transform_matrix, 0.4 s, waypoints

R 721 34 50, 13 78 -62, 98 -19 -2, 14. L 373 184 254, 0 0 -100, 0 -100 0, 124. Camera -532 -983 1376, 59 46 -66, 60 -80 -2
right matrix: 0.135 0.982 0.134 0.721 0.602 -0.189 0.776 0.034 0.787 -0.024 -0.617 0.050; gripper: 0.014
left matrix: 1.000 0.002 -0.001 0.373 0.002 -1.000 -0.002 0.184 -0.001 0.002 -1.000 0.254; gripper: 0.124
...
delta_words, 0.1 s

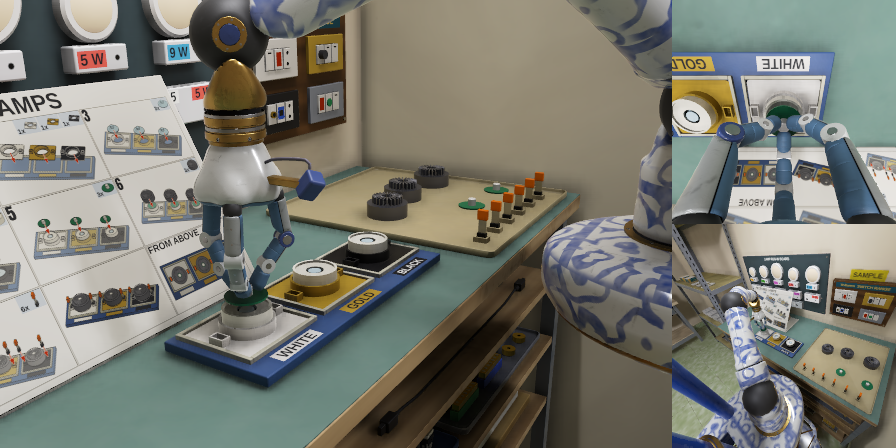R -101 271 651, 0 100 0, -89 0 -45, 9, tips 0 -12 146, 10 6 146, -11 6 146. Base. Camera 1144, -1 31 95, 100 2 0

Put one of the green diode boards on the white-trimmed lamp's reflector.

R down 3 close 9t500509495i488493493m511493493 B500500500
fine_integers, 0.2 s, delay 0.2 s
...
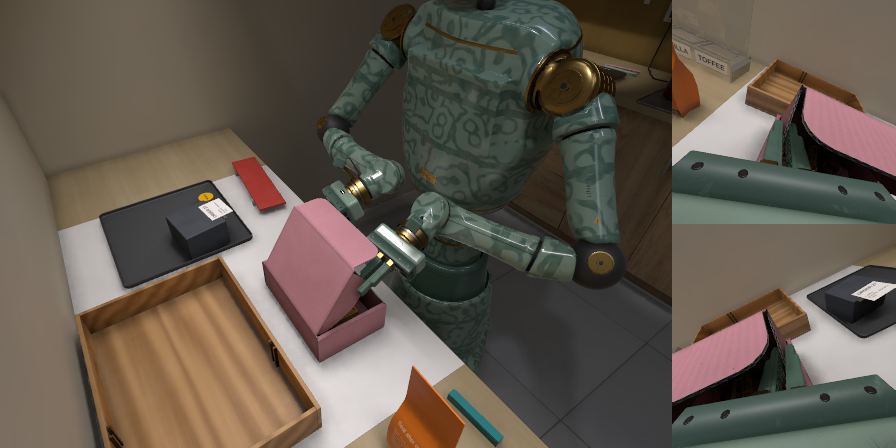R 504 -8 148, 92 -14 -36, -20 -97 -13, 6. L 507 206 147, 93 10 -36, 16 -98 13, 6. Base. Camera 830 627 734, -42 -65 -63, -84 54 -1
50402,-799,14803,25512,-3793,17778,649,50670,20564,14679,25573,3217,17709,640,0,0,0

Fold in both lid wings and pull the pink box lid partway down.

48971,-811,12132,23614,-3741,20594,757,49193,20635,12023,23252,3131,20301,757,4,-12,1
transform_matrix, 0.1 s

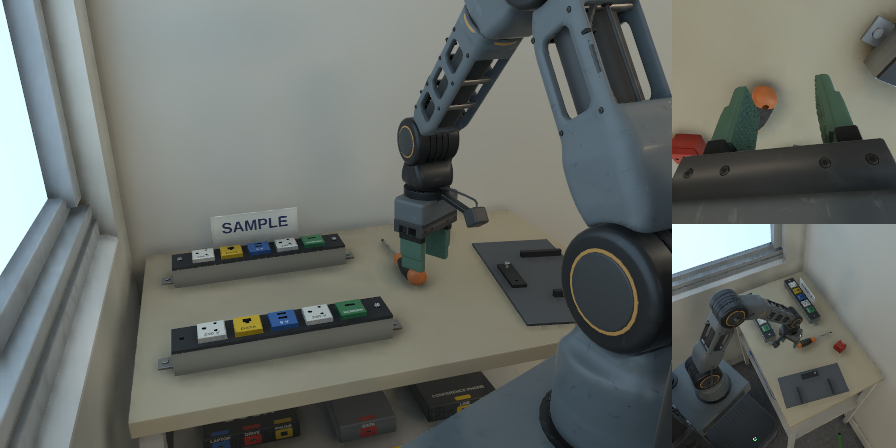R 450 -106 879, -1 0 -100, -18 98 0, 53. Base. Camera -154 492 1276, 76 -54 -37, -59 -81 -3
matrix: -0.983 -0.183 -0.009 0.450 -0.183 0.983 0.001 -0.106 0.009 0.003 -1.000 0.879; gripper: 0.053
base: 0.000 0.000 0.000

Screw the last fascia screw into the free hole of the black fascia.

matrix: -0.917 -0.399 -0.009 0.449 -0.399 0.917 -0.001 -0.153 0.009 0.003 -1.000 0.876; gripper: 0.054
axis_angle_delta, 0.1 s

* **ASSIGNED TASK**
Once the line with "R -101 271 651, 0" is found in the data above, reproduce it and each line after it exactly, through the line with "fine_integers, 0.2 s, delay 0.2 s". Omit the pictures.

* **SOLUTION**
R -101 271 651, 0 100 0, -89 0 -45, 9, tips 0 -12 146, 10 6 146, -11 6 146. Base. Camera 1144, -1 31 95, 100 2 0

Put one of the green diode boards on the white-trimmed lamp's reflector.

R down 3 close 9t500509495i488493493m511493493 B500500500
fine_integers, 0.2 s, delay 0.2 s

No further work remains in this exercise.